Ryu carregava seus cadernos e livros até a biblioteca, ela estudaria com Nathaniel naquela tarde, e estava ansiosa por isso, não para estudar, mas sim para ficar a sós com ele. Ela entrou na biblioteca e viu que Nathaniel ainda não havia chegado, então colocou o material de estudo sobre uma mesa ao fundo e debruçou-se sobre a janela ao lado, respirou fundo e ficou ali por alguns instantes.

–- Olá, está ai Ryu? – Perguntou Nathaniel entrando.

–- Aqui Nath – Disse Ryu saindo de perto da janela.

–- Me desculpe o atraso, é que Melody me pediu que ajudasse ela e...

–- Mas essa garota não desiste não é? Você tem que dizer algo a ela Nath.

–- Não é bem assim Ryu, Melody é uma boa pessoa, ela não faz por mal.

–- Ai é que você se engana.

–- Como assim?

–- Hum... Ela me olha torto toda vez que estou com você, e sempre dá uma desculpa pra não nos deixar sozinhos – Ryu disse fazendo bico.

–- Será que você não está vendo coisas Ryu? – Nathaniel puxou uma cadeira e sentou.

–- Claro que não! A única coisa que tenho é segundas intenções – Respondeu Ryu.

–- Ahm... C-como assim... Segundas intenções? – Perguntou Nathaniel desconfiado.

–- Hahaha, nada não Nath, só estou pensando alto – Ryu se sentou ao lado de Nathaniel encostando as pernas nuas nas dele. Ela usava um short curto desfiado que deixava a mostra suas pernas torneadas – Vamos começar?

–- Co-começar o q-que? – Perguntou Nathaniel desviando o olhar das coxas de Ryu.

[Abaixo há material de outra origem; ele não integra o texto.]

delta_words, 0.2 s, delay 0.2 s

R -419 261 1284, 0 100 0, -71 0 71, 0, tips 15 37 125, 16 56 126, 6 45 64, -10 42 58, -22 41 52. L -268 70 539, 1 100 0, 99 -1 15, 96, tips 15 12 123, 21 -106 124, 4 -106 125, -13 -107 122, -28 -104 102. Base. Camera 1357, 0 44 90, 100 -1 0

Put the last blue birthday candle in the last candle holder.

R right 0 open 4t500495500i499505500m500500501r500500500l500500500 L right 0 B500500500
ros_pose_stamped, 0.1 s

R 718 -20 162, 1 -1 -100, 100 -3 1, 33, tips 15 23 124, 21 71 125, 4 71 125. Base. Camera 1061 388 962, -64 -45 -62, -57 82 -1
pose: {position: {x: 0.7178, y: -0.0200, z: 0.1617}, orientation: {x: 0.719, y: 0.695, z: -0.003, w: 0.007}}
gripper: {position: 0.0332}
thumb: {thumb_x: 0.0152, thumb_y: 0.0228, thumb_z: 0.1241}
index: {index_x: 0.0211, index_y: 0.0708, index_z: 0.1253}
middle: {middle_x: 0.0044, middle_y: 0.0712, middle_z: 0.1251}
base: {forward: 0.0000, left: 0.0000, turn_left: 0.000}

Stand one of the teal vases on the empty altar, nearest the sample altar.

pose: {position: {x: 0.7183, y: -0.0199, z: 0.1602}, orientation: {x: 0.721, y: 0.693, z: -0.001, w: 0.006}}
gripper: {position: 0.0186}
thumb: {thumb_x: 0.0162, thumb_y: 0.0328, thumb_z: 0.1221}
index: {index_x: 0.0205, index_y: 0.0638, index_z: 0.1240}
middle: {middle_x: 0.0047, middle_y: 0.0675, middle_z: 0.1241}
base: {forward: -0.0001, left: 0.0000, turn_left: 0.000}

–- Estudar, mais o que seria? – Ryu respondeu prendendo o cabelo com um lápis.

–- S-sim estudar, claro que é isso – Disse Nathaniel abrindo um livro – Vejamos... Vamos começar com esta aqui.

–- Essa eu sei – Ryu pegou o caderno e respondeu a questão – Pronto.

–- Não, não – Disse Nathaniel vendo o calculo – Você esta fazendo isso errado. Você deve multiplicar este primeiro.

–- Assim?

–- Isso, faça estes também.

–- Ok – Ryu ficou um tempo resolvendo os cálculos – E agora?

–- Aqui está certo... Espere, não Ryu, esse aqui primeiro.

–- Ah Nath me explique detalhadamente senão não entendo – Ryu se aproximou novamente de Nathaniel.

–- Chega Ryu! – Bravejou Nathaniel se levantado – V-você não está prestando atenção, eu vou embora.

–- Não Nath espere – Ryu segurou-o pelo pulso – Me desculpe, vou prestar mais atenção.

–- Hunf, certo, mas não se encoste em mim – Disse Nathaniel voltando a se sentar.

–- Mas por que não?

–-Ryu?

–-Certo, entendi...

Os dois ficaram ali estudando por horas a fio, Ryu não provocou mais Nathaniel, apesar de que ele corava com um simples olhar mais caloroso dela, e ela se segurava pra não rir disso. Enquanto isso Claire fazia algumas cenas no clube de teatro.

–- E assim Carmita morreu – Disse o aluno que narrava a cena – Fim.

–- Nossa, que triste – Disse Rosalya – Ela nem ficou com seu amado.

–- Mas o legal da peça é isso – Disse Claire pegando sua mochila – E a personagem é muito boa.

–- É, mas eu não queria estar no lugar dela – Disse Rosalya.

–- Bom gente, por hoje é só, vocês estão dispensados – Disse a professora de teatro.

–- Você já vai Claire? – Perguntou Rosalya.

–- Sim, eu tenho que encontrar a Tora, ela me disse que estaria no clube de natação.

–- Entendo, então até mais Claire.

–- Até Rosalya, tchau.

Claire pegou suas coisas e foi até o ginásio, procurou pelas piscinas, nos vestiários e na quadra de basquete, mas não encontrou Tora, só um rapaz jogando.

–- Procurando por alguém? – Perguntou o rapaz vindo com uma bola de basquete.

–- Sim, mas acho que você não conhece, aliais, eu também não te conheço.

–- É porque não sou daqui, meu nome é Dajan, sou jogador de basquete.